Newfound bacterial compound kills fungi that are resistant to multiple antifungals

As fungi resistant to traditional treatments continue to spread around the globe, researchers from China Pharmaceutical University in Nanjing have identified a bacterial compound that can kill infectious fungi even if they’re resistant to other antifungals.

The discovery of the compound, called mandimycin, was reported in Nature on March 19.

To test mandimycin’s potency, the researchers grew a suite of drug-resistant fungi in tiny wells of broth and then exposed them to the compound. Notable fungi that mandimycin successfully stomped out include species of Candida, Cryptococcus neoformans and Aspergillus fumigatus, according to the team.

The newfound compound was even able to treat mice infected with a strain of Candida auris that is resistant to all major types of antifungals, a growing public health concern.

Candida are yeast that occur normally in parts of the body, but they can cause infections called candidiasis when they stray beyond their normal bounds. Serious invasive infection can occur if the fungi reach the bloodstream, heart or skull, which is especially a concern for immunocompromised patients.

Cryptococcus neoformans, meanwhile, forms spores that can cause lung or brain infections when breathed in. And Aspergillus fumigatus, a kind of mold, can also cause respiratory infections when inhaled.

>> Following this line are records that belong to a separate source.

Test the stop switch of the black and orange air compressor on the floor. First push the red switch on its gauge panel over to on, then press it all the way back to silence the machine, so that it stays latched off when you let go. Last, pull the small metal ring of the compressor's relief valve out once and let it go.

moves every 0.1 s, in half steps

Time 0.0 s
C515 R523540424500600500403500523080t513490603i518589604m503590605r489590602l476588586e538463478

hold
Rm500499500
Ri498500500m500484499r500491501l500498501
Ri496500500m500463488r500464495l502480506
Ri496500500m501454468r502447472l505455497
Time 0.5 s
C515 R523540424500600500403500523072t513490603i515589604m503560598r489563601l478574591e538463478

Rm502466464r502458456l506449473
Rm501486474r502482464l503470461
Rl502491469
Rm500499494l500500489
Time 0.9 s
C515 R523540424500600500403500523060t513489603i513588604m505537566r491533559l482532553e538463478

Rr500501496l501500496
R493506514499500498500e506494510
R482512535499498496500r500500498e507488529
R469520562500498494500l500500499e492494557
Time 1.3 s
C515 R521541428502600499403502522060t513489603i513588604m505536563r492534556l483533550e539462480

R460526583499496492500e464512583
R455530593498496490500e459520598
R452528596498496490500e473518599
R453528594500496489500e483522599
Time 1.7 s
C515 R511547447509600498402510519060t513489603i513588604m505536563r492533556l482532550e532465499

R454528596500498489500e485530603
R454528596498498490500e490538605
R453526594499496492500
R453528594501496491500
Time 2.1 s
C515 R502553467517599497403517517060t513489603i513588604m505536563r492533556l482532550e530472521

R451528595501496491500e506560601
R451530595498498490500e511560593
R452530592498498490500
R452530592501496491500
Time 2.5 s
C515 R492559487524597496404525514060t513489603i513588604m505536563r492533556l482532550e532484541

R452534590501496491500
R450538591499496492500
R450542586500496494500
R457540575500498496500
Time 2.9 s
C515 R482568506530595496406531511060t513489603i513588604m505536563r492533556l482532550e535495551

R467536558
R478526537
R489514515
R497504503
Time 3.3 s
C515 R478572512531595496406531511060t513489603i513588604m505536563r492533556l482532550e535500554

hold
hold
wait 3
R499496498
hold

The fungi tested came from the World Health Organization’s fungal priority pathogens list, which includes infectious fungi with significant unmet need and public health importance. All the screened fungi were resistant to between two and four existing drugs.

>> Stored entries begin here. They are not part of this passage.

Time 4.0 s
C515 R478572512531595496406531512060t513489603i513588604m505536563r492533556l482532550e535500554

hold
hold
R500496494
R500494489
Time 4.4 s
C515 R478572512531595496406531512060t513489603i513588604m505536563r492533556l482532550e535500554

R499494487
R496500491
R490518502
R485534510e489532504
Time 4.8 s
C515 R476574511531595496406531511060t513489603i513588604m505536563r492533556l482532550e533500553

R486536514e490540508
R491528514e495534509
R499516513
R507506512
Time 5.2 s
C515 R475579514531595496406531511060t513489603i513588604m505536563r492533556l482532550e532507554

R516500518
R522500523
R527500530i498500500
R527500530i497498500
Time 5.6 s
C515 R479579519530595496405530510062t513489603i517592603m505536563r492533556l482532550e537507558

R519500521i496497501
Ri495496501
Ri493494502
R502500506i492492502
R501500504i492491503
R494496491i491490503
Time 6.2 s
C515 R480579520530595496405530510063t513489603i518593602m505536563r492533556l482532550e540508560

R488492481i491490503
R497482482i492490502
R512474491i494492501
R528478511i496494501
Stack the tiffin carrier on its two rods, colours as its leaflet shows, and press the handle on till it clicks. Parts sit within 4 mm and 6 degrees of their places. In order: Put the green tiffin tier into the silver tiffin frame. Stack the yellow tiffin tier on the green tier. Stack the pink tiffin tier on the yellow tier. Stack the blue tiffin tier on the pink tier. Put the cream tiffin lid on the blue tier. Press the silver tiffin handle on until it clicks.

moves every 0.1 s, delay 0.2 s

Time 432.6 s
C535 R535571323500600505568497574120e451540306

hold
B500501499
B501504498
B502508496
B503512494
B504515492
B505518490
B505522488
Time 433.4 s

Mandimycin is a polyene macrolide within the polyene class of antifungals. Aside from polyenes, there are two other main antifungal classes: azoles and echinocandins. Though it’s a polyene, mandimycin has a unique mechanism for killing fungal cells: It binds to phospholipids in the fungal cell’s membrane, causing potassium to leak out of the cell and ultimately collapsing the membrane.

Other polyene macrolides, including one from Elion Therapeutics currently in a phase 1 trial, instead bind to a different kind of membrane lipid called ergosterol. Fungi don’t develop resistance to this group of molecules easily, but the mandimycin discoverers were able to culture fungi in the lab that were resistant to them, including to amphotericin B, which is the basis for Elion’s asset SF001. Elion developed SF001 under its earlier name, Sfunga Therapeutics.

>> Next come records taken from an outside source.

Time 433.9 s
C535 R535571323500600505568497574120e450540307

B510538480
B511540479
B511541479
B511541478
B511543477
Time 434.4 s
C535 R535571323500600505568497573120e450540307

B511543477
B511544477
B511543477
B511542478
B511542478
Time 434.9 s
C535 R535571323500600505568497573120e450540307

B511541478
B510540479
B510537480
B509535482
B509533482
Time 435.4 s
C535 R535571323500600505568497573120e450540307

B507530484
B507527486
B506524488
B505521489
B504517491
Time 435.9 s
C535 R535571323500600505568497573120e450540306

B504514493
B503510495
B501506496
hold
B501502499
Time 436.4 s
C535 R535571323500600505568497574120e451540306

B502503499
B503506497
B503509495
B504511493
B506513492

No matter how much mandimycin the fungi were exposed to, however, they never developed resistance to it, the authors reported.

The researchers identified mandimycin by extensively scouring the genomes of 316,123 bacteria from the National Institutes of Health’s National Center for Biotechnology Information, including 150 from the Streptomyces species. Bacteria living in the environment compete with fungi for resources, so they often evolve chemicals to snuff them out.

Scrutinizing the evolutionary relationships of the polyene macrolides made by these bacteria led to the discovery of a chemical group that seemed very different from other polyenes, according to the researchers. Within this group of chemicals, made by a strain of the bacteria Streptomyces netropsis, was mandimycin.

The approach “is like hacking two billion years of archived files from the global bacterial military’s central command and placing them in chronological order,” chemists Arun Maji, Ph.D., and Martin Burke, Ph.D., wrote in a perspective article published alongside the new paper. “The authors then strategically searched for what could be imagined as a relatively modern file, perhaps labelled ‘top-secret weapon for overcoming fungal resistance’—which would contain the instructions for making mandimycin.”